A lot of the time, I think so. I think that would be enough. But then part of me always has to doubt it: "Yeah, but...wouldn't it be nice, at least, if your day job had something to do with your actual interests and talents?"
Which brings us back to the problem: what talents? Writing? I don't think I want to teach writing; I'm not sure I want to teach at all, or at least not for my entire career. Academia is one screwed-up place; ask any sane person who's worked in it recently. You'd think, perhaps, that writing skills and knowledge of how language works would be a great boon to several industries. But then you'd find it hard to come up with an actual example of one, if I asked you to. I went to an employment agency yesterday and patiently explained my background, education, skills, and interests, and they – they whose job it is to find work for people based on their talents – seemed to be at a loss to come up with the kind of thing I'm ideally suited for. They'd certainly look, and give me a call, they said, but they weren't sure they could find anything that would really exercise my creativity – even after I said I didn't care what industry it was in. I was trying to help by being open to several possibilities, but they still weren't sure.
So. Convinced yet, parents and current students? When it comes time to choose a major, remember the story of poor LemonLye and choose wisely. Or else settle for being That Secretary Who Also Writes Novels/Plays In A Band/Paints Pictures/Does Civil War Reenactments.

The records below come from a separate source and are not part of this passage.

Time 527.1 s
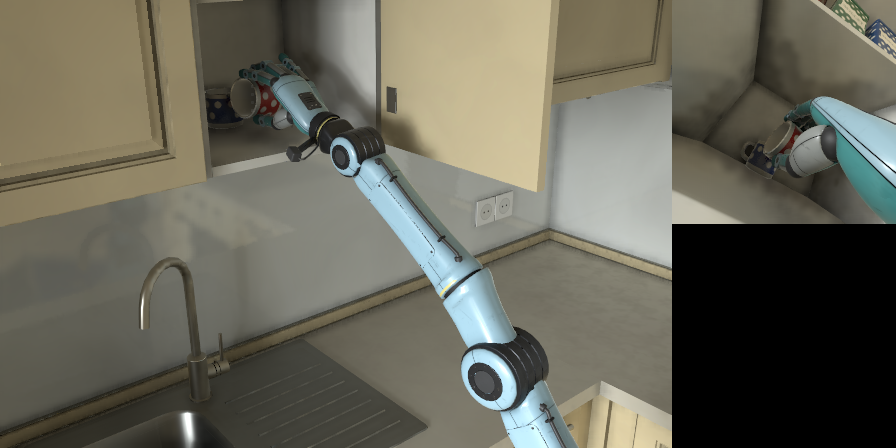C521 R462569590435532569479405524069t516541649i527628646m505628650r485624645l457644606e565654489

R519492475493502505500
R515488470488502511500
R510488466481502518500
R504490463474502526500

P.S. My day definitely was brightened yesterday, however, when I came home, checked LJ, and found it all a-flurry with news of that RotK trailer. I downloaded it from some site in Europe, and I have to say: Sah-weeeeet! I'm a dedicated Frodo/Sam fan, but the Merry/Pippin stuff in that was just gorgeous and heartbreaking. And the winged Nazgul descending upon Minas Tirith was awesome enough to give me goosebumps in 90-degree weather. Ah, New Line and PJ, thank you; my faith is restored. Writer and fangirl: my identity. Yes, it's enough for now.